答えは、「投稿すればネットマイルが獲得できる」ことだろう。
(「ネットマイル」とは、ためたポイントのようなものを金券や航空会社のマイルに交換することができるもの)
ユーザー登録で200ネットマイルを獲得でき、クチコミ情報を投稿をすると、「1投稿につき20マイル獲得」できるのである。
さらに驚いたのは、1ユーザーIDで、連続で複数の会社に投稿することができるだけでなく、別の日であれば同じ会社にまた投稿ができ、ネットマイルを獲得できることである。
通常は、この手の投稿は連続投稿ができないような制御をするものと思っていたので、実際に連続投稿ができることに驚かされた。
これでは、実際に利用もしていない保険会社にまで、ネットマイル目当てで適当なコメントを投稿されるのは当然である。
実際に、「小遣い稼ぎ」系などのサイトでネットマイルの稼ぎ方が活発に情報交換されている。
本来、「クチコミ」は購入後の体験などを他人に知ってもらいたいという欲求から生じるものであり、金銭的な対価がなくても発生する。このため、そのクチコミの集合体が客観性を持ってくると考える。

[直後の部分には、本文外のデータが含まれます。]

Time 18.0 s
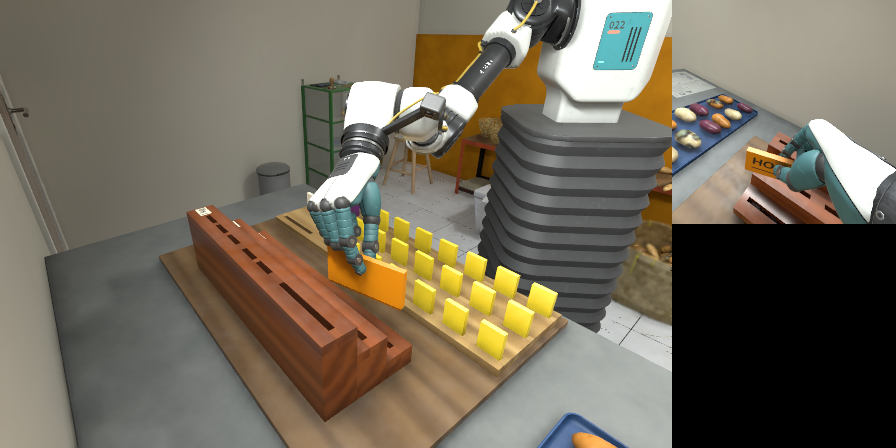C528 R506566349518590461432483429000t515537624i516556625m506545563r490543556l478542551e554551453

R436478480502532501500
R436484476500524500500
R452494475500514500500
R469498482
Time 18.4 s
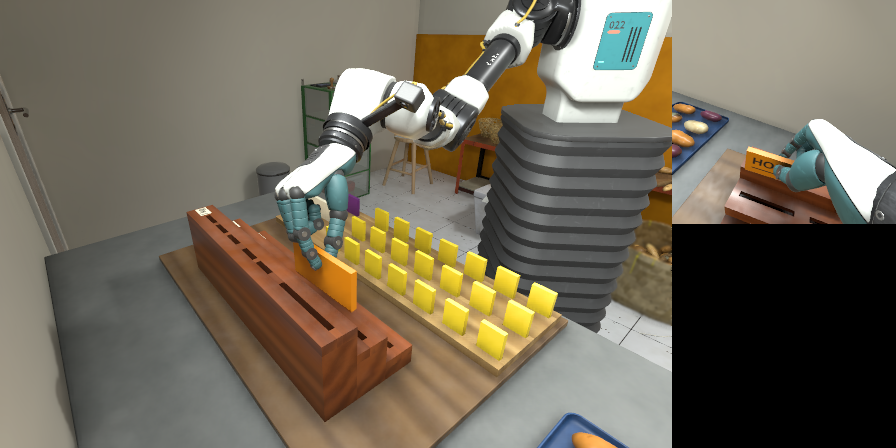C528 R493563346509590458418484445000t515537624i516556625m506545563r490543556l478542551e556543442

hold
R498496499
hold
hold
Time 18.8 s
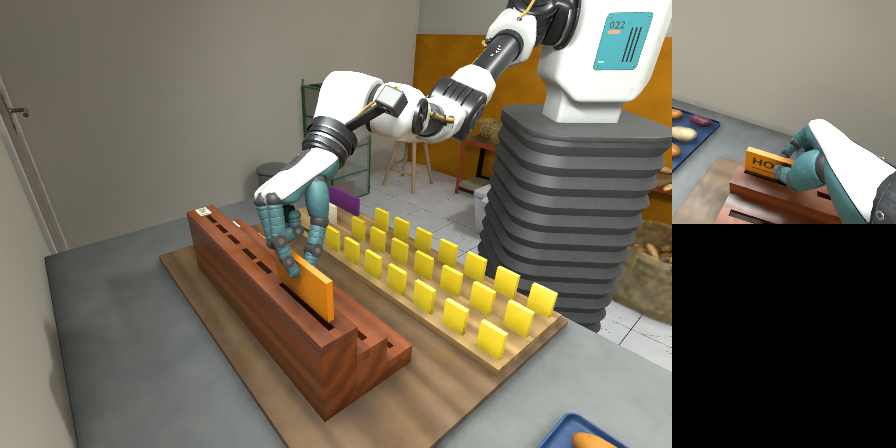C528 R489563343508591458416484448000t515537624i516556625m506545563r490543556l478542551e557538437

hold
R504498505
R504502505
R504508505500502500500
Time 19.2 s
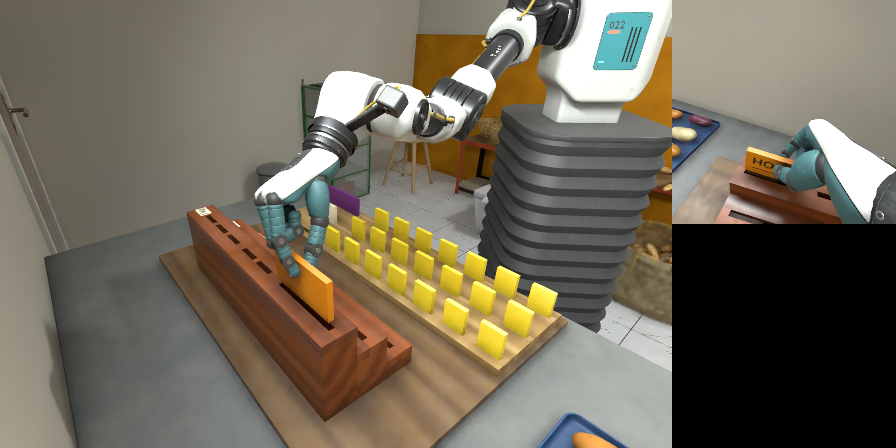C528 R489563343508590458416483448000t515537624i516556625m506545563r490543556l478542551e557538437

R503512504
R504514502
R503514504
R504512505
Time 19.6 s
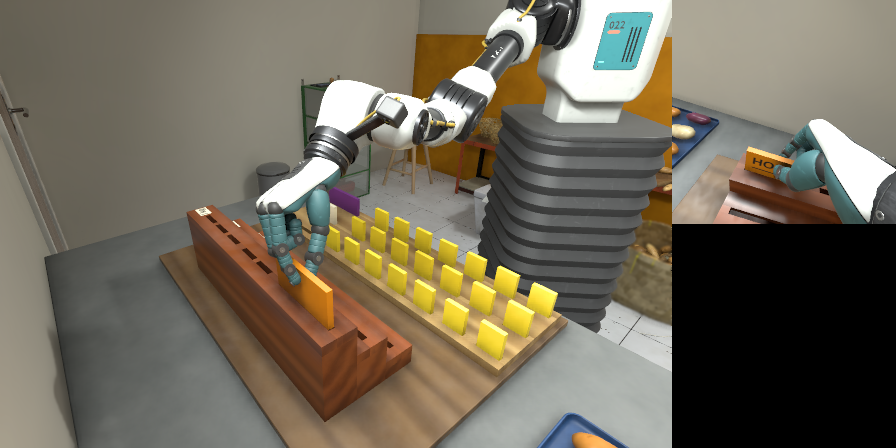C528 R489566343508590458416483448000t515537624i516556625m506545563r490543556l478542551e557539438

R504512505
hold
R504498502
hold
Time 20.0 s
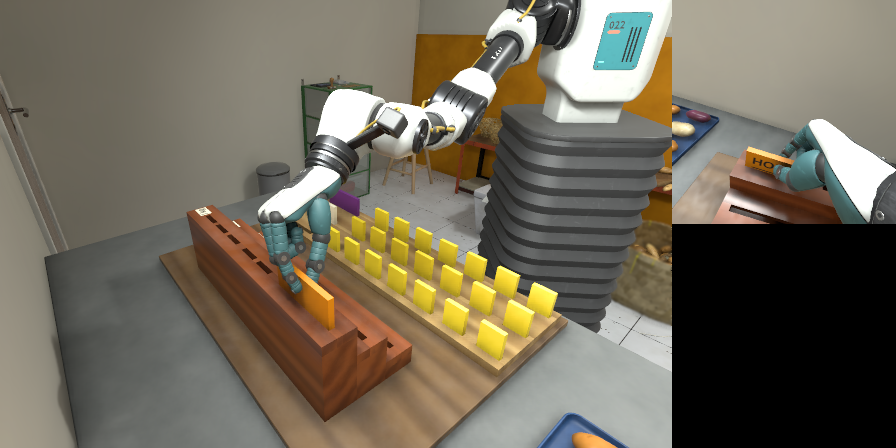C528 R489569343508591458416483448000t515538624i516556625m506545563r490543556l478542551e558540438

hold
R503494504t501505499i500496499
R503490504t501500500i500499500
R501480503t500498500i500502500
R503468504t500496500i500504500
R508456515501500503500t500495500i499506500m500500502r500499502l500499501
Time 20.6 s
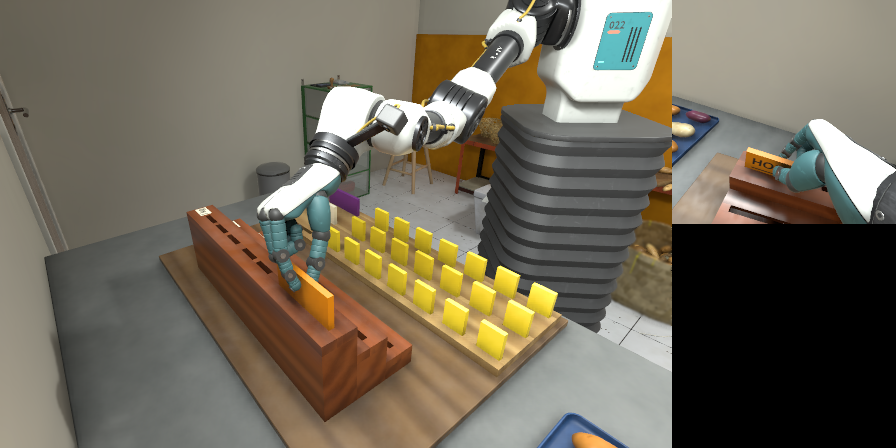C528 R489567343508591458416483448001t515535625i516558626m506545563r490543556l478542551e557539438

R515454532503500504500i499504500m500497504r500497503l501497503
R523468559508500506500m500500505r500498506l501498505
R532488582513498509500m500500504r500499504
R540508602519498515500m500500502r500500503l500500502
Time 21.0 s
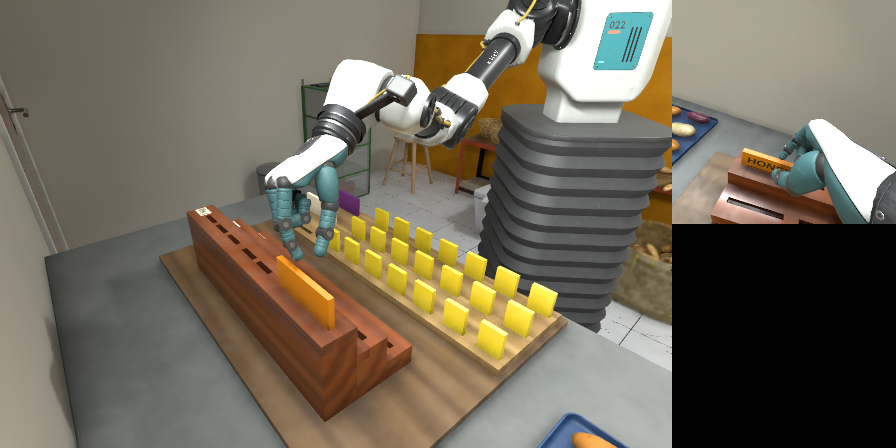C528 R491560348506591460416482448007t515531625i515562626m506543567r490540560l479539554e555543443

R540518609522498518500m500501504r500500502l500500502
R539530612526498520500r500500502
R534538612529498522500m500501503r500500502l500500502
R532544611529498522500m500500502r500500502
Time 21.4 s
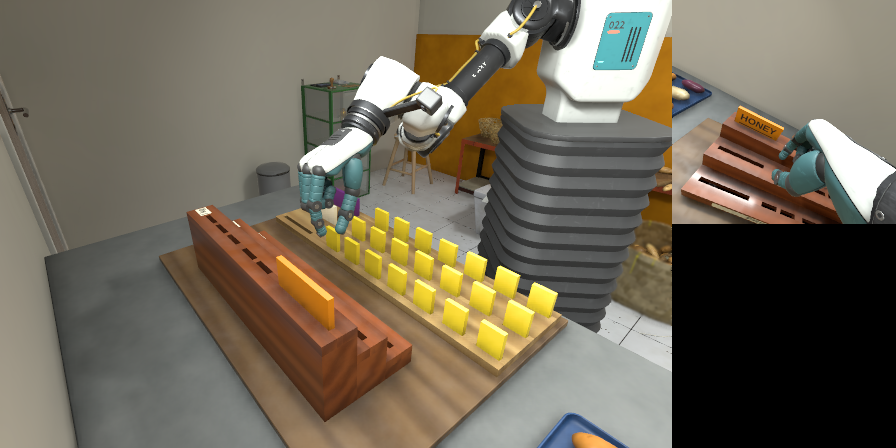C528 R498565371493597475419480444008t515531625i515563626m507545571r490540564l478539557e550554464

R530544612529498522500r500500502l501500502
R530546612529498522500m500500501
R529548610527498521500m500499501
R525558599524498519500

だからこそ、消費者は、購入前に「クチコミ」を検索する行動をとり、企業側もクチコミをマーケティングに活かす手法に注目しているのである。
しかし、実際の利用者でなくても、投稿すれば投稿しただけ「ネットマイル」という金銭同等物ともいえる対価を与えている「クチコミ」は、本来の「クチコミ」ではないのではないだろうか。
少なくとも、クチコミサイトも、「投稿に対価を与えていること」を明記するべきである。
このようなその信頼性に疑問がある「クチコミ」まがいのものを、誇らしげに広告したり、自社のサイトのトップページからリンクを張っている三井ダイレクトに、企業としての「品格」に大きな疑問を感じるのは私だけだろうか?
ただでさえ損保業界自体、「保険金不払い問題」で、消費者からの信頼を失っているのだから、もっと「品格」を大切にした企業活動をしてもらいたいところだ。
営業数字ばかり追い求めると、また「不払い」のようなことが繰り返されることになる。
三井ダイレクトの今後に要注目だ。